The general formula for a counterclockwise rotation of a point (x, y) by an angle θ is:
x' = x*cos(θ) - y*sin(θ)
y' = x*sin(θ) + y*cos(θ)
In this case, θ = 90 degrees. Let's plug in the values:
x' = (-7)*cos(90) - 4*sin(90)
y' = (-7)*sin(90) + 4*cos(90)
Using the trigonometric values for 90 degrees:
cos(90) = 0
sin(90) = 1
We can simplify the formulas to:
x' = (-7)*0 - 4*1 = -4
y' = (-7)*1 + 4*0 = -7
Therefore, the new point after rotating (-7, 4) 90 degrees counterclockwise is (-4, -7).
Given a point (−7, 4) on a geometric figure, what is the new point after rotating the figure 90 degrees counterclockwise?
-Hiiiiii :)
3 answers
Are you sure?
Apologies for the incorrect response earlier.
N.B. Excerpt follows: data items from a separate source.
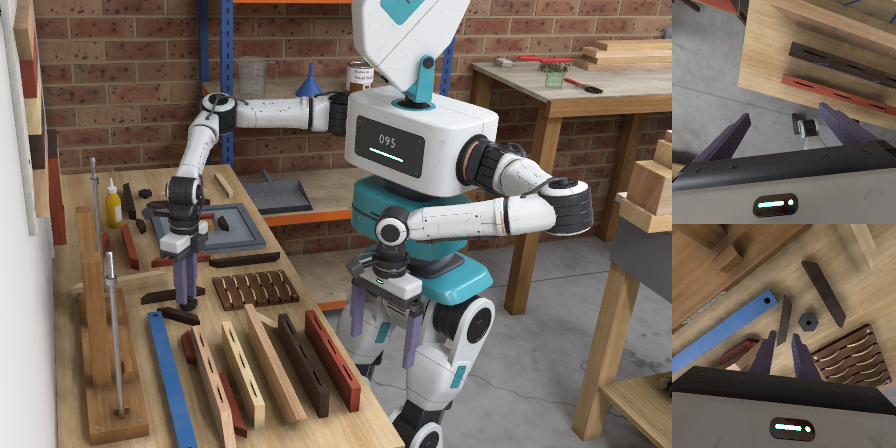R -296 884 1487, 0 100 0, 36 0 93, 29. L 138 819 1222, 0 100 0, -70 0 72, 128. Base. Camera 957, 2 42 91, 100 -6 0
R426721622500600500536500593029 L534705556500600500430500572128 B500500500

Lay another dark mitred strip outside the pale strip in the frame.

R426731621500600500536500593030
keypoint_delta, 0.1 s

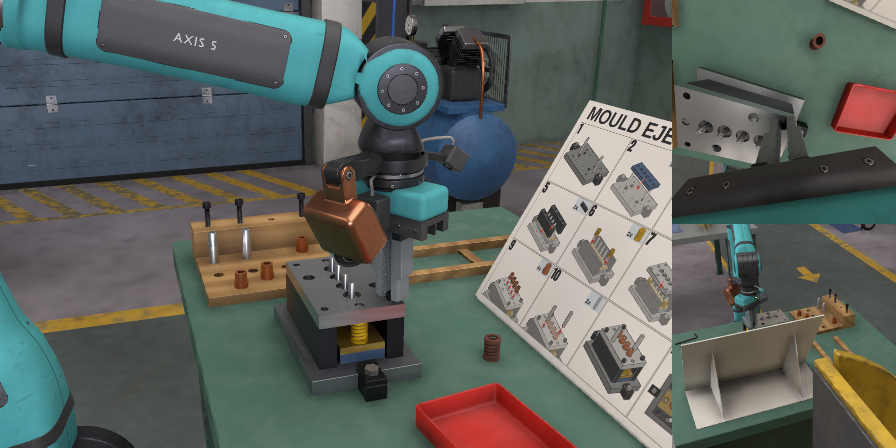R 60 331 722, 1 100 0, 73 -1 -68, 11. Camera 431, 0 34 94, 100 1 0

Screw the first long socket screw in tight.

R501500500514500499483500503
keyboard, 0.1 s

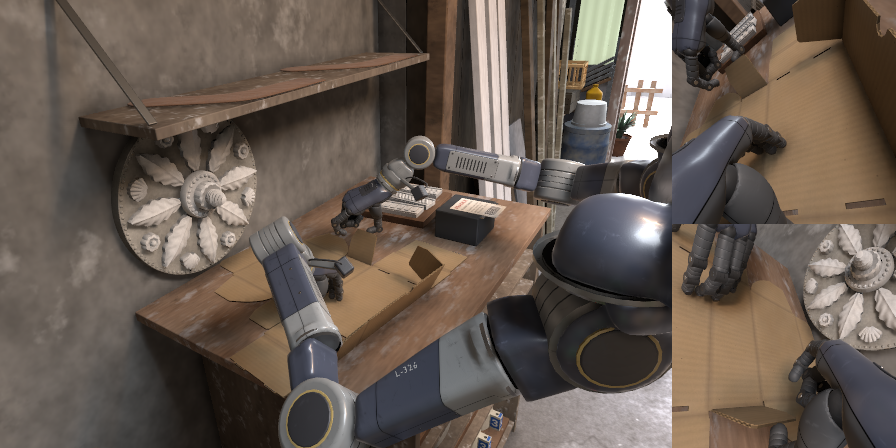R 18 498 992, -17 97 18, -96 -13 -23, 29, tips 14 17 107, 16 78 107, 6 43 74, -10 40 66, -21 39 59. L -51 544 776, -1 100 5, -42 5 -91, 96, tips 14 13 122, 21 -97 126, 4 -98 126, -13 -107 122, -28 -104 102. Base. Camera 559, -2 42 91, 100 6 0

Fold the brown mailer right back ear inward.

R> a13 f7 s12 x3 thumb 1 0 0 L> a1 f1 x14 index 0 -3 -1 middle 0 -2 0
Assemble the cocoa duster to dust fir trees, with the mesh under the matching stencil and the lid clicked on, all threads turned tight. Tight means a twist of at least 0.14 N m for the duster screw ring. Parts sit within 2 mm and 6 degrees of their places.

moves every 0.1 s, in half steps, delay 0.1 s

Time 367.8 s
Let's correct it:
To rotate a point (x, y) 90 degrees counterclockwise, we can use the following transformation:
x' = -y
y' = x
Applying this transformation to the given point (-7, 4):
x' = -4
y' = -7
Therefore, the new point after rotating (-7, 4) 90 degrees counterclockwise is (-4, -7).
To rotate a point (x, y) 90 degrees counterclockwise, we can use the following transformation:
x' = -y
y' = x
Applying this transformation to the given point (-7, 4):
x' = -4
y' = -7
Therefore, the new point after rotating (-7, 4) 90 degrees counterclockwise is (-4, -7).